Technique of the Week: Steaming

Steaming is a wet cooking method that transfers heat to food via conduction, (i.e. from direct contact with the water vapor,) and convection, (i.e. from the upward motion of the water vapor.)  Steaming is a highly effective method of transferring energy.  Steaming doesn't leach away nutrients like immersion methods do since the food is not surrounded by roiling liquid.  Steaming is ideal for more delicate meats and vegetables which would be damaged by the greater agitation and disruptive force of boiling or simmering water. Steaming and “health food” are practically synonymous making it the cooking method of choice for dieters everywhere since there is no fat employed whatsoever.

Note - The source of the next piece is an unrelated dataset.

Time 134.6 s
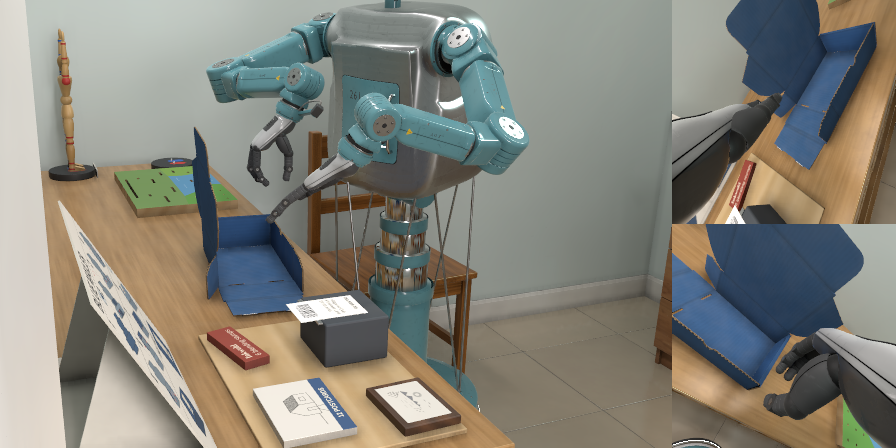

There are a number of equipment options for steaming.  The first is the classic bamboo steamer, traditionally used to make a variety of Asian dishes.  They can be stacked on top of each other thus allowing the simultaneous steaming of multiple items.  Then, there is the traditional steaming pan which is basically a sauce pan with holes in the bottom that sits snugly on top of another saucepan which holds the steaming liquid. The most popular folding steamer insert, designed to conform to the diameter of any pot within its particular range.  Our personal favorite is a silicone version of the steamer insert, but a colander set inside a larger pot of simmering water is an inexpensive, make-shift version.

Regardless of the vessel, the concept is that food placed in the upper section of a steamer is cooked by the heat and vapor of the liquid boiling in the lower section. A well-fitting lid, to keep the steam in, is important. Careful timing is essential as steamed food is tasteless if even slightly overcooked. Steaming is pretty straightforward.  Bring the water to a gentle boil and place the food in the steamer and cover.  Just make sure the food is not in direct contact with the liquid water.  If you’re steaming something that takes an extended amount of time, you may need to add a little hot water during the process to compensate for evaporation.

Basic steaming is obviously performed with water, but you can use a flavored liquid and impart additional flavor to the food.  Court-bouillon is a broth made from water, wine, vinegar and/or citrus juice, aromatics and herbs.  Traditionally it is employed for poaching but you can use it as a steaming liquid as well.  Moreover, when the item is done steaming you can utilize what’s left of the Court-bouillon as a sauce.  For more intensity, boil some of it down for a richer sauce.

Potatoes are great candidates for steaming. The advantage of this method, especially with floury potatoes, is that none of the starch is lost in the water and there is no violent agitation to break up the potatoes. Cut the potatoes to a uniform shape and size and place in the top half of a steamer with the water below set to boil vigorously.

Most vegetables can be steamed in about five minutes.  Do not over-steam or your green vegetables will start to lose their vibrant hues.  Vegetables can be steamed in their own juice. Spinach, for example, may be put, wet from washing, into a covered pan and shaken over moderate heat for about 5 minutes. It will then be soft, bright green and much reduced. Press to extract excess moisture, add a tablespoon or 2 of butter and season. Green beans are another vegetable that lend themselves to steaming.

Steamed Green Beans Gremolata
  • 1 lb. green beans, trimmed
  • 1 tablespoon lemon zest
  • ½ cup fresh parsley, minced
  • 2 garlic cloves, minced
  • ¼ cup extra virgin olive oil
  • 1 teaspoon lemon juice
  • ¼ teaspoon salt

Bring water to a boil and place steamer over water. Place the beans in the steamer basket and allow to steam for 8 minutes and test one of the beans for doneness. The beans should be until tender but still crisp and bright green. If they if they are not yet done, check again at 12 minutes. Remove beans from steamer and turn out into a mixing bowl.

Gremolata is an Italian herb condiment typically made of lemon zest, garlic, and parsley. Combine zest, parsley, garlic in a small bowl and slowly drizzle in olive oil stirring until well blended.

While the beans are still hot, toss them with two tablespoons of Gremolata and sprinkle with lemon juice. The lemon juice is added just before serving to keep the beans from turning brown (so, do not do this ahead of time).  When ready to serve, place the beans on a serving plate and sprinkle with salt and garnish with a bit more chopped parsley. Serve hot or at room temperature.

These beans are delicious cold too. They can be kept covered in the fridge for up to 3 days. Toss them in a salad or just eat with your fingers.